Dernier pan de la stratégie, la RATP veut traiter le problème à la source, au freinage des trains notamment. D’abord, tous les nouveaux métros et RER mis en service sont équipés d’un “freinage mécanique”, qui pollue moins que les anciens matériaux. À terme, la régie espère aussi installer de nouvelles garnitures de freins dans les rames de métro, le “Green friction”. Une technologie qui réduirait de 90% les émissions de particules d’après l’entreprise américaine qui l’a développée, Wabtec. Après des tests au banc d’essai de 10 mois, deux nouvelles rames de la ligne A ont été équipées à l’été 2021, pour un an d’expérimentation grandeur nature. “On saura à l’été 2022 si la solution fonctionne”, souligne Sophie Mazoué. De son côté, la SNCF teste un dispositif de captation passive des particules, développé la start-up Tallano sur le RER C. De quoi réduire de 50% les émissions de particules, et non 80% comme cela avait été annoncé initialement.

“Expérimenter, mais jusqu’à quand ?”

90% de réduction des particules pour une solution, 50% pour l’autre… Ces chiffres suscitent scepticisme : “Je veux un laboratoire indépendant qui nous donne l’efficacité de ces technologies”, tempête Jacques Baudrier. Et de fustiger le manque de calendrier précis donné par la RATP : “Ils disent envisager de tester un jour alors que le temps presse.
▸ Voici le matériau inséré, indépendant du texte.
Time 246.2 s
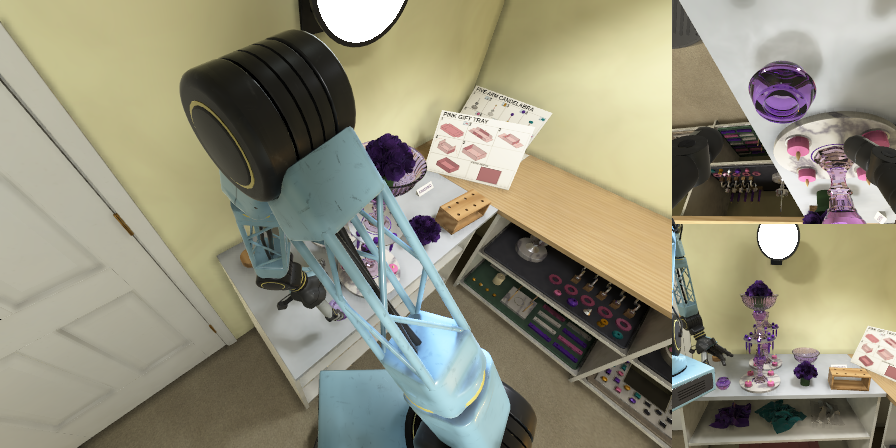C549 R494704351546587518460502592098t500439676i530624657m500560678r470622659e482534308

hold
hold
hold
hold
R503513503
Il faudrait équiper dès aujourd’hui toutes les rames”. Pour lui, pas question de lâcher du lest : “Je continuerai de faire pression jusqu’à ce qu’ils nous donnent un calendrier“. Même méfiance chez Tony Renucci, de l’association Respire : “C’est bien d’expérimenter mais jusqu’à quand ? Quel est le plan qui suit ?”. A la RATP, le ton est serein : “Plus on améliore nos connaissances, plus on avance”, souligne Sophie Mazoué.